At the same time, there was a significant drop in the overall satisfaction with Eclipse. Respondents indicating they were very satisfied or satisfied dropped from 90% in 2012 to 81% in 2013.  Not very good news and hopefully something that will be addressed as the Eclipse 4.x platform continues to mature.

 

Thank you to everyone that participated in the survey. We certainly appreciate you taking the time to provide your feedback.

5 thoughts on “Eclipse Community Survey Results for 2013

  1. “a lot of education and evangelism needed to change developer’s perception of web-based IDEs”

    No, please. Don’t take that path. That kind of attitude will just ensure the demise of the platform. It’s happened before with other products, can’t think of any specific examples right now, but it’s generally better to make a product that people need and want, rather than spend years perplexed trying to convince them they need something they don’t. Listen to your userbase.

    Eclipse 3.1-3.6 was great! Eclipse 3.7 didn’t really add much but it was good. Then everything went to shit. Years later and look at 4.2. Provides no extra benefit to v3, but is slower and has a significantly worse UI. I’ve tried it a few times and I always uninstall it within a few days.

    Look at Intellij IDEA for what Eclipse should be doing right. They have so many more features and that’s what developers want. It’s so sad that JDT et al stopped innovating years back. I really like the feel of Eclipse 3.x and its responsiveness but the feature set has stagnated… and from my perspective the Eclipse guys continue to spend years working on web IDE that no one cares about.

    1. I can not agree more. I especially doubt that there is any value in web-based IDE for Modelling, Embedded, M2M, Desktop and C/C++ folks, who seem to be a substantial part of Eclipse community. However, as far as I know The Eclipse Foundation is only an umbrella organization, and it is not responsible for resource allocation, so more activity in Orion is its own achievement. In any case I would rather focus on attracting more contribution to the Platform and JDT projects, because everything else in Eclipse is either built on top of the Platform or with JDT or both.

      I do not think that 4.2 UI is unusably ugly, but I usually install Jeeeyul Eclipse Themes (https://github.com/jeeeyul/eclipse-themes) to make it more pretty.

      The problems with JDT, as I see it, are in the number of contributors, scope of the work and age of the codebase.
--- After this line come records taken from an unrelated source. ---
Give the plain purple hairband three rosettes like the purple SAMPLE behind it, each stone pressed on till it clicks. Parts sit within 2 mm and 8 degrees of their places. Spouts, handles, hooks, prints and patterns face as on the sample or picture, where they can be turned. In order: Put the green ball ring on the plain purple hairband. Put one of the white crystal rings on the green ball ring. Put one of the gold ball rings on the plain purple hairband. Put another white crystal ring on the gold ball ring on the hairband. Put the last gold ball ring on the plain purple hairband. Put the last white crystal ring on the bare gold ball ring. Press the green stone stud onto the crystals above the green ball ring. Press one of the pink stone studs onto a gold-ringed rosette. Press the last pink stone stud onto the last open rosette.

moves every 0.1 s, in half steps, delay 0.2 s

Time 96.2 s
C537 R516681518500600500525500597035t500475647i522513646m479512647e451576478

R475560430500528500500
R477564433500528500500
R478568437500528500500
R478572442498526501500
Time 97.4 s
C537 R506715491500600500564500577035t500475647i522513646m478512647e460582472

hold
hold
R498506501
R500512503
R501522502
Core committers group is small but for historical reasons they have to not only support tooling but also standalone full-featured Java compiler. While Java was stale under Sun there were time to innovate on the tooling side, but after acquisition by Oracle which led to more regular releases of Java most of the work in JDT project is focused on keeping up with new Java Releases. External contributions are almost down to zero, and even those are not always accepted because committers are busy implementing Java 8 (or Java 9 in the future, I predict) https://bugs.eclipse.org/bugs/show_bug.cgi?id=303519 . Only JDT UI keep their site more or less up-to-date. On top of all of that code base is 12 or so years old. In places where I looked it is quite ugly, with classes spanning thousands lines and methods – hundreds.